テレビや雑誌、親友の沙織から情報収集した知識が、頭の中でフル回転する。
「検査って?」
芽衣がちらりと矢部を見ると、矢部はじっと芽衣を見つめたまま口を開いた。
出来ない原因はないか、単なるタイミングが悪いのか。
不妊治療をするかどうか。
芽衣は矢部の説明する話を聞きながら、一度目を伏せ矢部を見上げた。
「理人、お医者さんみたい」
「医者だ」
「……そうでした。なんか病院で説明受けてる気持ちになった」
芽衣は小さく笑い、大きく息を吐く。
そして矢部の目をしっかり見つめると口を開いた。
「先生。私、そこまでして望んではいません」
「…………俺は医者だが、お前の夫だ」
「そうだね。

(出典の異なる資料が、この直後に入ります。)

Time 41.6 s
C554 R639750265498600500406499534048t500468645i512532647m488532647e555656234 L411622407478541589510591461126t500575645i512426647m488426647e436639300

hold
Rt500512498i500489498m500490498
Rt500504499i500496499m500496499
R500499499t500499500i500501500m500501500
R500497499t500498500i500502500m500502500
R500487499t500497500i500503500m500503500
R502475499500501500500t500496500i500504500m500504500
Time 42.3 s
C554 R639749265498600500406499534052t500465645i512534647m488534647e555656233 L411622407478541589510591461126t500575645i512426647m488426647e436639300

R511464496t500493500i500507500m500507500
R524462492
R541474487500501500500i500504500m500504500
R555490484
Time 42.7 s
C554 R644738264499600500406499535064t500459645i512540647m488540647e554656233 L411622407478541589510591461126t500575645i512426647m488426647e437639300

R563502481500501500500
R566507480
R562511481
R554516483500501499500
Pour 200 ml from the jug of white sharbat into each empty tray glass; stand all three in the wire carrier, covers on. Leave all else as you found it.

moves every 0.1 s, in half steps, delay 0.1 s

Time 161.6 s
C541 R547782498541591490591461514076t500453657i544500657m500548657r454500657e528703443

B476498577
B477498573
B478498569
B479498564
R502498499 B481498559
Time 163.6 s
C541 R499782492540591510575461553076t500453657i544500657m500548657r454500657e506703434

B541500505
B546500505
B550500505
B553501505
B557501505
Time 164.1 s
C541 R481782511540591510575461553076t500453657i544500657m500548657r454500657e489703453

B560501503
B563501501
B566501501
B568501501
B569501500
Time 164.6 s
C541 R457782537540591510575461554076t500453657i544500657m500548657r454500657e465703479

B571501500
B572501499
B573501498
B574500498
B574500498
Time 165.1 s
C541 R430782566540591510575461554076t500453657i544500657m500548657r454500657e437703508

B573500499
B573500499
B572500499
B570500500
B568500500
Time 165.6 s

……理人」
「あぁ」
「例えば検査して。両方に原因があった場合は“仕方ない”って思えるかもしれない。けど、どちらか片方に原因がある場合、“私のせいで”とか“貴方のせいで”って、思いたくない」
「……芽衣、」
矢部の瞳がゆらゆらと揺れ、芽衣は矢部の切なげに歪む頬を両手で覆った。
「自然に出来たら、喜んで産みたいと思うし、そうなれば嬉しい」
「っ、」
「子供は支えになるってよく聞くけれど……出来なくても、その分、理人は私が支えるから」
「……っ、」
芽衣は泣きながら、微笑んだ。
「ごめんね。積極的に作ろうとしなくて」
矢部の目が潤み、一粒、涙が零れ落ちた。
「勝手に謝るな。さっき言っただろ。俺は出来ないならそれでも良いと」
「……本当?」
「俺がお前に嘘をつくとでも思ってるのか?」
「思いません。だって理人、言いたい事言いまくりだもん」
「だろ?だから、」
「うん、」
どちらともなく近づき、キスをする。
矢部は芽衣を抱き寄せ、芽衣は首に腕をまわした。
「……理人がいれば、いいよ」
ギュっと抱きしめて呟く。
「……それは俺の台詞だ」
大きな手が芽衣の頭を撫で、そしてひょいと抱き上げた。